Correlation Between Caseys General and Big 5
Can any of the company-specific risk be diversified away by investing in both Caseys General and Big 5 at the same time? Although using a correlation coefficient on its own may not help to predict future stock returns, this module helps to understand the diversifiable risk of combining Caseys General and Big 5 into the same portfolio, which is an essential part of the fundamental portfolio management process.
By analyzing existing cross correlation between Caseys General Stores and Big 5 Sporting, you can compare the effects of market volatilities on Caseys General and Big 5 and check how they will diversify away market risk if combined in the same portfolio for a given time horizon. You can also utilize pair trading strategies of matching a long position in Caseys General with a short position of Big 5. Check out your portfolio center. Please also check ongoing floating volatility patterns of Caseys General and Big 5.

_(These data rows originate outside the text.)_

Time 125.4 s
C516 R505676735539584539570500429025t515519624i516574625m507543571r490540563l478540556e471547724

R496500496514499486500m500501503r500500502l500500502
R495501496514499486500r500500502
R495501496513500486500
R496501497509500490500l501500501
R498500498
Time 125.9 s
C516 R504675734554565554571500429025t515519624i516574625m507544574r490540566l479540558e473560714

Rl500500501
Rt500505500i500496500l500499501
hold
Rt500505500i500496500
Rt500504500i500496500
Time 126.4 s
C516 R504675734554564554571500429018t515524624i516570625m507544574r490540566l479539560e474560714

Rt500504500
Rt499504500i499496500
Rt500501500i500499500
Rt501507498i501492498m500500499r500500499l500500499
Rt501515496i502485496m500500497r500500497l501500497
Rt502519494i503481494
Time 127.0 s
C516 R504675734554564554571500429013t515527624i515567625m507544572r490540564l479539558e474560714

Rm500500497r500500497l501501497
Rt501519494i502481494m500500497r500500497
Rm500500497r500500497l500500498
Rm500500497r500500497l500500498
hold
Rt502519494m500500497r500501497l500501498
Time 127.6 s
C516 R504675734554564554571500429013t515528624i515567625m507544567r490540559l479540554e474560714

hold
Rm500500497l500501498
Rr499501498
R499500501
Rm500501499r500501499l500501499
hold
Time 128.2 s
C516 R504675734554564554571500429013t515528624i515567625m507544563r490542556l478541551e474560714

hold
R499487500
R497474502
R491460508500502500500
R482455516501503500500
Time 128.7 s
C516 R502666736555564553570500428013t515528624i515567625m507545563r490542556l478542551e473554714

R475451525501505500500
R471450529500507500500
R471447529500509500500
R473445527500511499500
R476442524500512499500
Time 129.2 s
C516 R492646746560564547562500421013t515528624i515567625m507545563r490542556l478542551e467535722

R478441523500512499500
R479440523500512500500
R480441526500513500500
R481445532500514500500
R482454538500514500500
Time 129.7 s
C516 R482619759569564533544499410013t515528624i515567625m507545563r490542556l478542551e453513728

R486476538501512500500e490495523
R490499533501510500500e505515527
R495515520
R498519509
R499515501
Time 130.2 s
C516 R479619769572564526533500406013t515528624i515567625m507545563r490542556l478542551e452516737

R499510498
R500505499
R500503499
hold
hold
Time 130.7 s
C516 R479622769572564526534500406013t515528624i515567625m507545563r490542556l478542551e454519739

Diversification Opportunities for Caseys General and Big 5
-0.54 | Correlation Coefficient |
Excellent diversification
The 3 months correlation between Caseys and Big is -0.54. Overlapping area represents the amount of risk that can be diversified away by holding Caseys General Stores and Big 5 Sporting in the same portfolio, assuming nothing else is changed. The correlation between historical prices or returns on Big 5 Sporting and Caseys General is a relative statistical measure of the degree to which these equity instruments tend to move together. The correlation coefficient measures the extent to which returns on Caseys General Stores are associated (or correlated) with Big 5. Values of the correlation coefficient range from -1 to +1, where. The correlation of zero (0) is possible when the price movement of Big 5 Sporting has no effect on the direction of Caseys General i.e., Caseys General and Big 5 go up and down completely randomly.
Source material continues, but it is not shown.